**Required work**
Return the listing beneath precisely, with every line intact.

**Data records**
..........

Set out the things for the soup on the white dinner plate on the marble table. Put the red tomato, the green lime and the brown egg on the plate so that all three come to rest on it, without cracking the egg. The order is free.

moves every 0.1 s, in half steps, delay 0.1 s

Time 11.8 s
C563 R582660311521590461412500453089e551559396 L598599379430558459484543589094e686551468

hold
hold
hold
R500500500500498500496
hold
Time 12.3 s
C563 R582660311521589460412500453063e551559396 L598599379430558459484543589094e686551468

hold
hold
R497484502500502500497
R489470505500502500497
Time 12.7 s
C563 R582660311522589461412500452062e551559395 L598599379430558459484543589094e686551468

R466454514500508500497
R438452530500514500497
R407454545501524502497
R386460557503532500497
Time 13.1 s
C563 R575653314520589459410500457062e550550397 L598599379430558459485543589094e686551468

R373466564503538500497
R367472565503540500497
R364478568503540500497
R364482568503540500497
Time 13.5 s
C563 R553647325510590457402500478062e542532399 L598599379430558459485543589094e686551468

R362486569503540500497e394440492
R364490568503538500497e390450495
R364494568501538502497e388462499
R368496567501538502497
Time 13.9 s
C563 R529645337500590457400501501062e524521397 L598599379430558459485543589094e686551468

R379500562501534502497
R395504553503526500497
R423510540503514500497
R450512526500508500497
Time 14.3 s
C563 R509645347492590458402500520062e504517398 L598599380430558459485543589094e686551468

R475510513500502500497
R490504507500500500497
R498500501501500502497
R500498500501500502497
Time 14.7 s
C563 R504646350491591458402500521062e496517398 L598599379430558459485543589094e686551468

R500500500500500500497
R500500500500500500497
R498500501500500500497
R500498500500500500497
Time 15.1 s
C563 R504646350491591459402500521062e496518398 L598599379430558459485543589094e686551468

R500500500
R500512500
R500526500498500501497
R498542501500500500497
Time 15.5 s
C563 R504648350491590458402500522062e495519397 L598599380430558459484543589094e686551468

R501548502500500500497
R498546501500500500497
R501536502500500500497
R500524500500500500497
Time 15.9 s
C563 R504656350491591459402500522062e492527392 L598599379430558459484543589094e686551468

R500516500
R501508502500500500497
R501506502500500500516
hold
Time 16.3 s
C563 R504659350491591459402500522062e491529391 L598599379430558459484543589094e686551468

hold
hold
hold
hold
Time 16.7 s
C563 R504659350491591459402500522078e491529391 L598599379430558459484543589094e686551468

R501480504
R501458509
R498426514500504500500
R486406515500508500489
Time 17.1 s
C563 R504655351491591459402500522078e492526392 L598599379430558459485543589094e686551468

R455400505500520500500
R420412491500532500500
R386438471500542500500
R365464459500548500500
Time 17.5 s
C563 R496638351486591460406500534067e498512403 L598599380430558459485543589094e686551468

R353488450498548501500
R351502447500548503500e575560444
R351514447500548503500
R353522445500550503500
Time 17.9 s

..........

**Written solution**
Set out the things for the soup on the white dinner plate on the marble table. Put the red tomato, the green lime and the brown egg on the plate so that all three come to rest on it, without cracking the egg. The order is free.

moves every 0.1 s, in half steps, delay 0.1 s

Time 11.8 s
C563 R582660311521590461412500453089e551559396 L598599379430558459484543589094e686551468

hold
hold
hold
R500500500500498500496
hold
Time 12.3 s
C563 R582660311521589460412500453063e551559396 L598599379430558459484543589094e686551468

hold
hold
R497484502500502500497
R489470505500502500497
Time 12.7 s
C563 R582660311522589461412500452062e551559395 L598599379430558459484543589094e686551468

R466454514500508500497
R438452530500514500497
R407454545501524502497
R386460557503532500497
Time 13.1 s
C563 R575653314520589459410500457062e550550397 L598599379430558459485543589094e686551468

R373466564503538500497
R367472565503540500497
R364478568503540500497
R364482568503540500497
Time 13.5 s
C563 R553647325510590457402500478062e542532399 L598599379430558459485543589094e686551468

R362486569503540500497e394440492
R364490568503538500497e390450495
R364494568501538502497e388462499
R368496567501538502497
Time 13.9 s
C563 R529645337500590457400501501062e524521397 L598599379430558459485543589094e686551468

R379500562501534502497
R395504553503526500497
R423510540503514500497
R450512526500508500497
Time 14.3 s
C563 R509645347492590458402500520062e504517398 L598599380430558459485543589094e686551468

R475510513500502500497
R490504507500500500497
R498500501501500502497
R500498500501500502497
Time 14.7 s
C563 R504646350491591458402500521062e496517398 L598599379430558459485543589094e686551468

R500500500500500500497
R500500500500500500497
R498500501500500500497
R500498500500500500497
Time 15.1 s
C563 R504646350491591459402500521062e496518398 L598599379430558459485543589094e686551468

R500500500
R500512500
R500526500498500501497
R498542501500500500497
Time 15.5 s
C563 R504648350491590458402500522062e495519397 L598599380430558459484543589094e686551468

R501548502500500500497
R498546501500500500497
R501536502500500500497
R500524500500500500497
Time 15.9 s
C563 R504656350491591459402500522062e492527392 L598599379430558459484543589094e686551468

R500516500
R501508502500500500497
R501506502500500500516
hold
Time 16.3 s
C563 R504659350491591459402500522062e491529391 L598599379430558459484543589094e686551468

hold
hold
hold
hold
Time 16.7 s
C563 R504659350491591459402500522078e491529391 L598599379430558459484543589094e686551468

R501480504
R501458509
R498426514500504500500
R486406515500508500489
Time 17.1 s
C563 R504655351491591459402500522078e492526392 L598599379430558459485543589094e686551468

R455400505500520500500
R420412491500532500500
R386438471500542500500
R365464459500548500500
Time 17.5 s
C563 R496638351486591460406500534067e498512403 L598599380430558459485543589094e686551468

R353488450498548501500
R351502447500548503500e575560444
R351514447500548503500
R353522445500550503500
Time 17.9 s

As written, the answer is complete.